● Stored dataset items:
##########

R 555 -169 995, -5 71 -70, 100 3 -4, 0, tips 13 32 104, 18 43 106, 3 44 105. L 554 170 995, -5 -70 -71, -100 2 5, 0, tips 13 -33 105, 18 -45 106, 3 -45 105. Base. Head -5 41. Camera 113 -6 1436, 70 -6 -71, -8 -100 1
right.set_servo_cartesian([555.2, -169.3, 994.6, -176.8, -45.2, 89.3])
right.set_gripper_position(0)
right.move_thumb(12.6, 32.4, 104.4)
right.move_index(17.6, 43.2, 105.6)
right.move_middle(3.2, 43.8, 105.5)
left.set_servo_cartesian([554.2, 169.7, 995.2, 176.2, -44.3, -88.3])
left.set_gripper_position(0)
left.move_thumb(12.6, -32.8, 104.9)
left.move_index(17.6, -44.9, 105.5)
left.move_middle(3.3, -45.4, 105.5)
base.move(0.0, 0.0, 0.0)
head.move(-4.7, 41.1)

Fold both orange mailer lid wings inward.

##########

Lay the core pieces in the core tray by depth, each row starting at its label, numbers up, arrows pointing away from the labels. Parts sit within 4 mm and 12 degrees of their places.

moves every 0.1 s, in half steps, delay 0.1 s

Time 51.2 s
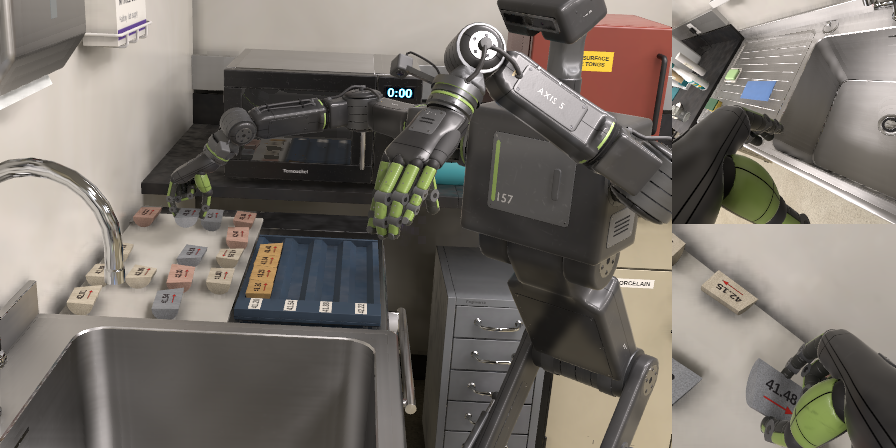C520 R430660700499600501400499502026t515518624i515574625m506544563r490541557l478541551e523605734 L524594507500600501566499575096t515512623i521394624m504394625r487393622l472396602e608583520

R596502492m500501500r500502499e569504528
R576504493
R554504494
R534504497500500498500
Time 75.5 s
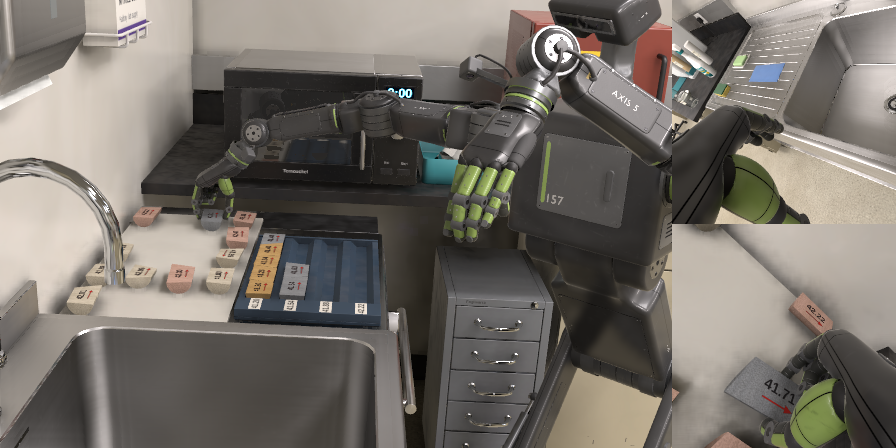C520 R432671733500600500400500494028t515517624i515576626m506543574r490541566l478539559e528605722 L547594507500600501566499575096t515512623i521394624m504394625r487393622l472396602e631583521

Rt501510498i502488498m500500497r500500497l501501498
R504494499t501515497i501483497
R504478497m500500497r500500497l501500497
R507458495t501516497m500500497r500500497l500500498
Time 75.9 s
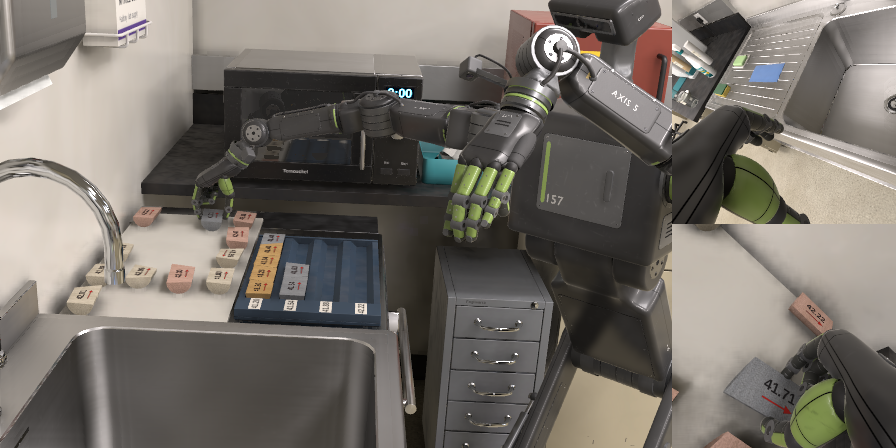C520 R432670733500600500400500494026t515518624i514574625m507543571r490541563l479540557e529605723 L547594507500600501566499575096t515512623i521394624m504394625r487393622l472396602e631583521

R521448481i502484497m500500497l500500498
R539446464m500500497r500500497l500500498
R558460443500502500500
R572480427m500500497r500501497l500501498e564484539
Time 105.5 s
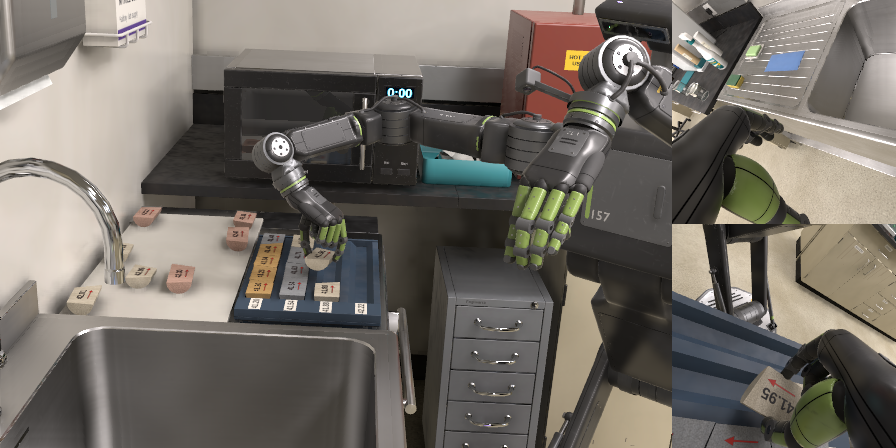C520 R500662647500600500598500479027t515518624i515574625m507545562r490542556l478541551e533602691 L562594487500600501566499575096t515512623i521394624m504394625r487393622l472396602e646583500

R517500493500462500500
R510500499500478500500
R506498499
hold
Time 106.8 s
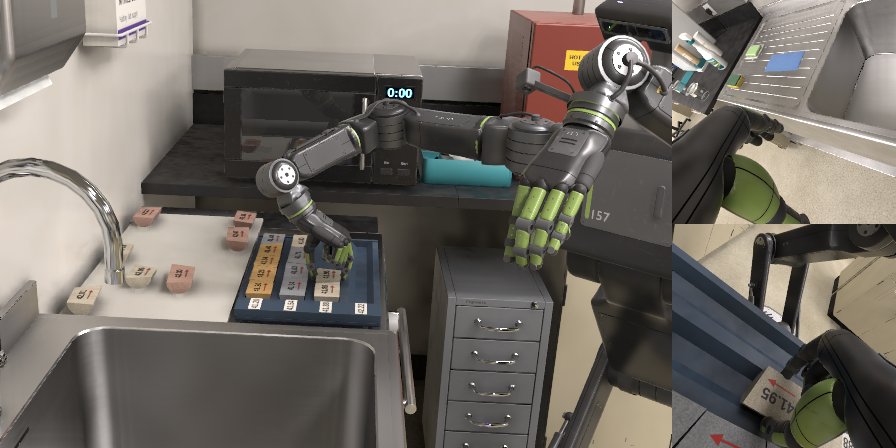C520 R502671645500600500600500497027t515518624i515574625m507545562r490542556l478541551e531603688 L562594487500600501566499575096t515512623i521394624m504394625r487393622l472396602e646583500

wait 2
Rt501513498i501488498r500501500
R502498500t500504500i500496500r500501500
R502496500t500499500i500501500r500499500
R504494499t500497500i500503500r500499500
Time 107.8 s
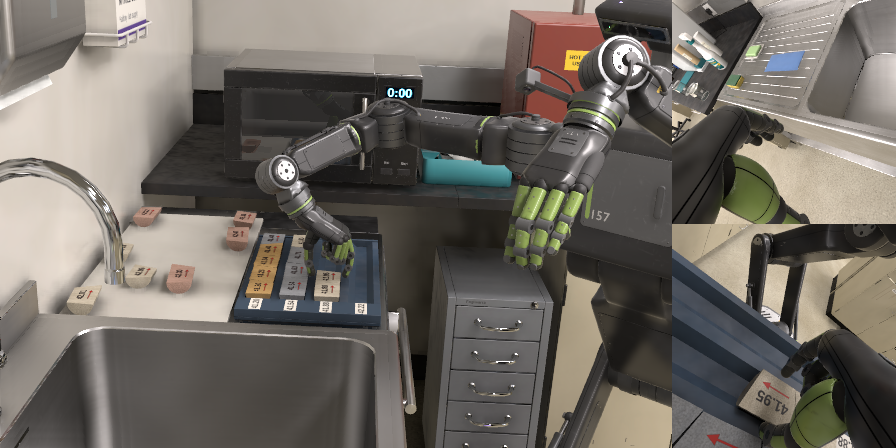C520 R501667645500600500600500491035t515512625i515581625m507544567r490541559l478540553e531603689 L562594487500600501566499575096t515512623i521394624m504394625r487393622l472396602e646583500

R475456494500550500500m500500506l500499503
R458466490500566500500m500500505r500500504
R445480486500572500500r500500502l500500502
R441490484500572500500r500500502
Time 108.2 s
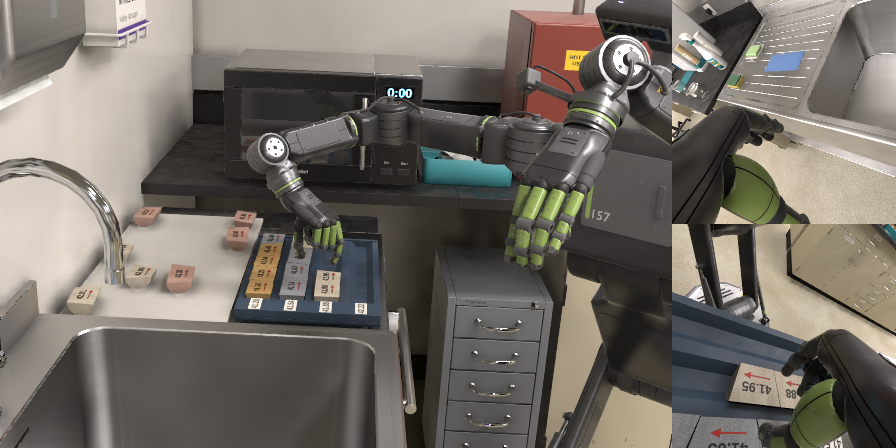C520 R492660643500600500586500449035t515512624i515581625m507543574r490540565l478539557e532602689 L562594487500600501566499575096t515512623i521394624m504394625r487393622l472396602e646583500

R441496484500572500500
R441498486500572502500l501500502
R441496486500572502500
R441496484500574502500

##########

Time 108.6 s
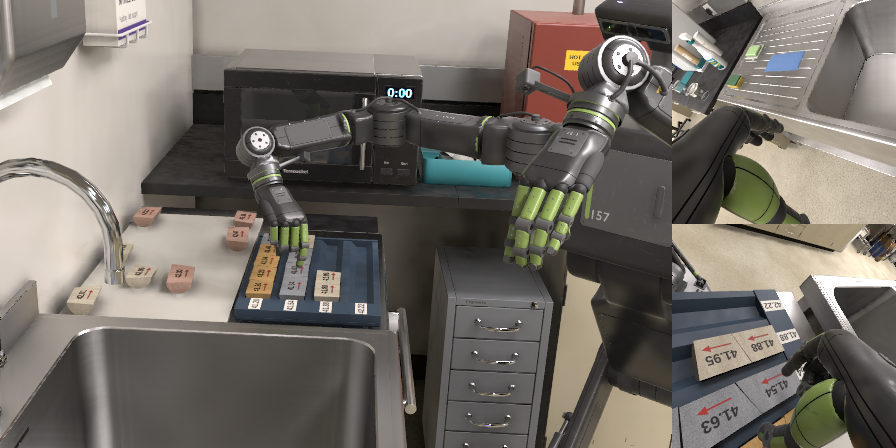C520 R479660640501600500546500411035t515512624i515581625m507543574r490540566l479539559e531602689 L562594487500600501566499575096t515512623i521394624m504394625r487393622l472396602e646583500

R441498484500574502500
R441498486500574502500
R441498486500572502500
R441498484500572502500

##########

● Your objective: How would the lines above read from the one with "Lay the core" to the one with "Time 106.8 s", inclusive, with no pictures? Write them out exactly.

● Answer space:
Lay the core pieces in the core tray by depth, each row starting at its label, numbers up, arrows pointing away from the labels. Parts sit within 4 mm and 12 degrees of their places.

moves every 0.1 s, in half steps, delay 0.1 s

Time 51.2 s
C520 R430660700499600501400499502026t515518624i515574625m506544563r490541557l478541551e523605734 L524594507500600501566499575096t515512623i521394624m504394625r487393622l472396602e608583520

R596502492m500501500r500502499e569504528
R576504493
R554504494
R534504497500500498500
Time 75.5 s
C520 R432671733500600500400500494028t515517624i515576626m506543574r490541566l478539559e528605722 L547594507500600501566499575096t515512623i521394624m504394625r487393622l472396602e631583521

Rt501510498i502488498m500500497r500500497l501501498
R504494499t501515497i501483497
R504478497m500500497r500500497l501500497
R507458495t501516497m500500497r500500497l500500498
Time 75.9 s
C520 R432670733500600500400500494026t515518624i514574625m507543571r490541563l479540557e529605723 L547594507500600501566499575096t515512623i521394624m504394625r487393622l472396602e631583521

R521448481i502484497m500500497l500500498
R539446464m500500497r500500497l500500498
R558460443500502500500
R572480427m500500497r500501497l500501498e564484539
Time 105.5 s
C520 R500662647500600500598500479027t515518624i515574625m507545562r490542556l478541551e533602691 L562594487500600501566499575096t515512623i521394624m504394625r487393622l472396602e646583500

R517500493500462500500
R510500499500478500500
R506498499
hold
Time 106.8 s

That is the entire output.